Surprising, the kernel code check just before this should have taken care
of it.

/* kernel code */
if (last >= __pa_symbol(&_text) && last < __pa_symbol(&_end)) {
*addrp = __pa_symbol(&_end);
return 1;
}
May be it can be changed to
if (last >= __pa_symbol(&_text) && last < PAGE_ALIGN(__pa_symbol(&_end))) {

But all this seem to be a stopgap fix. Still the real puzzle is exactly
where did it slip out and should be fixed there.

May be some more printks will help us.

Thanks
Vivek

2006-10-06 18:00:54

by Vivek Goyal

[permalink] [raw]
Subject: Re: 2.6.18-mm2 boot failure on x86-64

On Fri, Oct 06, 2006 at 06:11:05PM +0100, Mel Gorman wrote:
> On (06/10/06 11:36), Vivek Goyal didst pronounce:
> > On Fri, Oct 06, 2006 at 03:33:12PM +0100, Mel Gorman wrote:
> > > > Linux version 2.6.18-git22 (root@elm3b239) (gcc version 4.1.0 (SUSE Linux)) #2 SMP Thu Oct 5 19:05:36 PDT 2006
> > > > Command line: root=/dev/sda1 vga=791 ip=9.47.67.239:9.47.67.50:9.47.67.1:255.255.255.0 resume=/dev/sdb1 showopts earlyprintk=serial,ttyS0,57600 console=tty0 console=ttyS0,57600 autobench_args: root=/dev/sda1 ABAT:1160100417
> > > > BIOS-provided physical RAM map:
> > > > BIOS-e820: 0000000000000000 - 000000000009ac00 (usable)
> > > > BIOS-e820: 000000000009ac00 - 00000000000a0000 (reserved)
> > > > BIOS-e820: 00000000000e0000 - 0000000000100000 (reserved)
> > > > BIOS-e820: 0000000000100000 - 00000000bff764c0 (usable)
> > > > BIOS-e820: 00000000bff764c0 - 00000000bff98880 (ACPI data)
> > > > BIOS-e820: 00000000bff98880 - 00000000c0000000 (reserved)
> > > > BIOS-e820: 00000000fec00000 - 0000000100000000 (reserved)
> > > > BIOS-e820: 0000000100000000 - 0000000c00000000 (usable)
> > >
> > > I continued what Steve was doing this morning to see could this be
> > > pinned down. After placing 'CHECK;' in a few places as suggested by
> > > Andi's check, the problem code was identified as that following in
> > > mm/bootmem.c#init_bootmem_core()
> > >
> > > mapsize = get_mapsize(bdata);
> > > memset(bdata->node_bootmem_map, 0xff, mapsize);
> > >
> > > That explains the value in the array at least. A few more printfs around
> > > this point printed out the following in the boot log
> > >
> > > init_bootmem_core(0, 1909, 0, 12582912)
> > > init_bootmem_core: Calling memset(0xFFFF810000775000, 1572864)
> > > AAGH: afinfo corrupted at mm/bootmem.c:121
> > >
> > > where;
> > >
> > > 1909 == mapstart
> > > 0 == start
> > > 12582912 == end
> > > 1572864 == mapsize
> > >
> > > mapstart, start and end being the parameters being passed to
> > > init_bootmem_core().
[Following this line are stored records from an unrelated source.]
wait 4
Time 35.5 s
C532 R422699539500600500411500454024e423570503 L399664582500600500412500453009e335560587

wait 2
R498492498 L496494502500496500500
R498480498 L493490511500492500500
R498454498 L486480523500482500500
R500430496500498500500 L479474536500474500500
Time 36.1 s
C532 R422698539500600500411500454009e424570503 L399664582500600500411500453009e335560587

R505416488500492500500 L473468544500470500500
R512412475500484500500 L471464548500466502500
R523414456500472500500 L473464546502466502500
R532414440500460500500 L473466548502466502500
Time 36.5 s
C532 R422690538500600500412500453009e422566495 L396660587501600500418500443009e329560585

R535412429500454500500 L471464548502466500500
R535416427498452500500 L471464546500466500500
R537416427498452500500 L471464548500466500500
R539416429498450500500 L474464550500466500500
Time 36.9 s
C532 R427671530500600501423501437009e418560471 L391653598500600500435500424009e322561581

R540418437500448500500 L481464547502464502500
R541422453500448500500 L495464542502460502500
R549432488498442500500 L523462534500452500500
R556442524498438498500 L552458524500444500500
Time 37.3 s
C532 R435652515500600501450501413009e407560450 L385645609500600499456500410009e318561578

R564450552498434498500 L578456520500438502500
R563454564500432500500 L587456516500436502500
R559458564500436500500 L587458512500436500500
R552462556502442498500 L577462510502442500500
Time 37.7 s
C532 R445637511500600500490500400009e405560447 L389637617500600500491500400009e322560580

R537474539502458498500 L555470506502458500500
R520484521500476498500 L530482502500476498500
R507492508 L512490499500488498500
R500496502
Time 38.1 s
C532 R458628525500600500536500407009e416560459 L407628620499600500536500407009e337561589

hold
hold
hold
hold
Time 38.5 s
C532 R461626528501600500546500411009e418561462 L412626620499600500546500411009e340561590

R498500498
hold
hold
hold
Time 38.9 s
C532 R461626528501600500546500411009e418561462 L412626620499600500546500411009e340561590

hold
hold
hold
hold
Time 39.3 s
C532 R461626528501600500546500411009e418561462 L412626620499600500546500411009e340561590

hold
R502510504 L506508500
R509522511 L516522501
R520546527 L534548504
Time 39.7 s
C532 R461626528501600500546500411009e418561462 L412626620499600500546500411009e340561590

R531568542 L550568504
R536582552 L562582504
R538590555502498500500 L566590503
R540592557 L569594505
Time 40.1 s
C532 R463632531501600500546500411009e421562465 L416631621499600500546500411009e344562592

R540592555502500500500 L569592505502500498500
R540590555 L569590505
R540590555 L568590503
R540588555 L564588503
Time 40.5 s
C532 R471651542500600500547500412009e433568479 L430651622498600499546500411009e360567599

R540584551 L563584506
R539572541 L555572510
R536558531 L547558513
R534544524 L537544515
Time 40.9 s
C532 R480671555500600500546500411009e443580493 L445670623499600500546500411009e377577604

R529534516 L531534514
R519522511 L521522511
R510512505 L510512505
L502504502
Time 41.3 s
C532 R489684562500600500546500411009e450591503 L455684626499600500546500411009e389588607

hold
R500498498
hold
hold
This means we are calling memset for the physical
> > > range 0x775000 -> 0x8F5000 which is in a usable range according to the
> > > BIOS-e820 map it appears.
> > >
> >
> > Hi Mel,
> >
>
> Hi.
>
> > Where is bss placed in physical memory? I guess bss_start and bss_stop
> > from System.map will tell us. That will confirm that above memset step is
> > stomping over bss. Then we have to just find that somewhere probably
> > we allocated wrong physical memory area for bootmem allocator map.
> >
>
> BSS is at 0x643000 -> 0x777BC4
> init_bootmem wipes from 0x777000 -> 0x8F7000
>
> So the BSS bytes from 0x777000 ->0x777BC4 (which looks very suspiciously
> pile a page alignment of addr & PAGE_MASK) gets set to 0xFF. One possible
> fix is below. It adds a check in bad_addr() to see if the BSS section is
> about to be used for bootmap. It Seems To Work For Me (tm) and illustrates
> the source of the problem even if it's not the 100% correct fix.
>

Ok, it looks like that code is assuming that memory area returned by
find_e820_area() is page aligned. I found two such instances and that's
what is leading to problem.

bootmap_size = init_bootmem_node(NODE_DATA(nodeid),
bootmap_start >> PAGE_SHIFT,
start_pfn, end_pfn);

Here bootmap_start is not page aligned and I guess currently should
contain the value 0x777BC4 (just beyond _end). But the moement I do
bootmap_start>>PAGE_SHIFT, I start stomping bss.

Similar is the case here.

bootmap = find_e820_area(0, end_pfn<<PAGE_SHIFT, bootmap_size);
if (bootmap == -1L)
panic("Cannot find bootmem map of size %ld\n",bootmap_size);
bootmap_size = init_bootmem(bootmap >> PAGE_SHIFT, end_pfn);

So may be we should return a page aligned address from find_e820_area().
May be we can change bad_addr() to set *addrp to next page aligned
boundary for every check?

*addrp = PAGE_ALIGN(__pa_symbol(&_end));

Thanks
Vivek

2006-10-06 18:04:00

by Steve Fox

[permalink] [raw]
Subject: Re: 2.6.18-mm2 boot failure on x86-64

On Fri, 2006-10-06 at 18:11 +0100, Mel Gorman wrote:
> On (06/10/06 11:36), Vivek Goyal didst pronounce:
> > Where is bss placed in physical memory? I guess bss_start and bss_stop
> > from System.map will tell us. That will confirm that above memset step is
> > stomping over bss. Then we have to just find that somewhere probably
> > we allocated wrong physical memory area for bootmem allocator map.
> >
>
> BSS is at 0x643000 -> 0x777BC4
> init_bootmem wipes from 0x777000 -> 0x8F7000
>
> So the BSS bytes from 0x777000 ->0x777BC4 (which looks very suspiciously
> pile a page alignment of addr & PAGE_MASK) gets set to 0xFF. One possible
> fix is below. It adds a check in bad_addr() to see if the BSS section is
> about to be used for bootmap. It Seems To Work For Me (tm) and illustrates
> the source of the problem even if it's not the 100% correct fix.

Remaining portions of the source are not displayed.